You walking away can be one of the first steps in the process of changing someone else’s mind – because it’s the someone else in that situation who does the central work of changing their own beliefs.

How and when you walk away can make a big difference in how likely they are to succeed.

Part 1|Part 2|Part 3 | Part 4 

Sometimes you’ll want to write your farewells when you leave a conversation.

It might be to let people know not to direct further conversation to you, or so you have something to hold yourself to when you’re tempted to re-enter the discussion.

If you’re leaving a conversation that has gotten tense, it can make your departure easier all around if you avoid putting forth arguments or criticisms on your way out.

Now, depending on the quality of the discussion when you opt out of it, people might gloat or judge you for disengaging from it. It can feel like you’re surrendering by leaving.
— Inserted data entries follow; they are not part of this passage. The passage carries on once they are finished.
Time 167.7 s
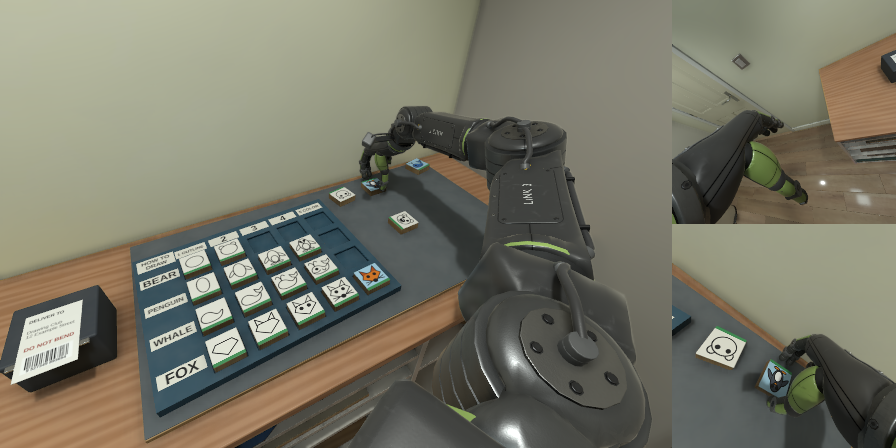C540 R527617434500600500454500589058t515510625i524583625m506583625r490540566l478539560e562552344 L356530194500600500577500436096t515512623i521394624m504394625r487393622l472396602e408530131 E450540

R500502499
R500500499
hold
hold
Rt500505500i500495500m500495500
Image: series of comments on a screen: Twisty Turny: how come you don’t believe in doorknobs? So And So: oh yeah? well how come you don’t believe in YOUR MOM, huh? Twisty Turny: ??? Okaaay… Well, I think I’m gonna leave this thread. Dog Lover: wow can you believe that guy? he’s not even pretending to have an argument for his side. So And So: yeah, just disappeared without discussing the issue at all! Dog Lover: must realize he hasn’t got a leg to stand on. typical.

But if leaving means that the other person has won, then the concept of winning an argument is pretty ridiculous.

Image: people are walking away from red person looking bored. Red person: Yes! I did it! I’ve argued so obnoxiously that no one wants to continue talking to me! Therefore I’m right.

Sometimes the argument is happening in a place you think of as your turf – like a tag you’re only used to sharing with a small group of people, a post you made, or even your messaging inbox. That makes it harder to leave, because you might need the people you’re arguing with to cooperate with you in dropping the discussion.

So, start by asking. Say something like, “Hey, I’m ready to stop having this conversation. Would you be willing to take it somewhere else?”

or, “I’m pretty burned out on this topic. Please don’t tag me or message me about it going forward.” Build the skill that is gently and persistently asking for space when you need it.

If repeated requests to end the conversation don’t work, try blocking the other person. Or if the website you’re on allows, block keywords related to the topic. If you can ignore someone entirely, that’s good too. They may get bored and go away.

They also might not.

If you can’t ignore someone, and they’re not responding to your requests to be left alone, that makes it pretty hard not to jump straight back into arguing aggressively on the topic you’re trying to drop.

When circumstances make it hard or impossible for you to avoid a person, you can always focus on continuing to make it clear that you’re done discussing the topic.

Image: Two people are on a desert island. Yellow person: You have to make me understand why you believe in zany things like doorknobs. Red person: No I don’t. Let’s talk about sand instead.Yellow person: I mean, doorknobs wouldn’t even be useful. Think about it. Red person: Yes-sir-ee, this sand sure is fine.

There’s a limit to how much you can do get others to leave you alone. But the more times and ways you can express your wishes without escalating a conflict, the better your chances are of being heard.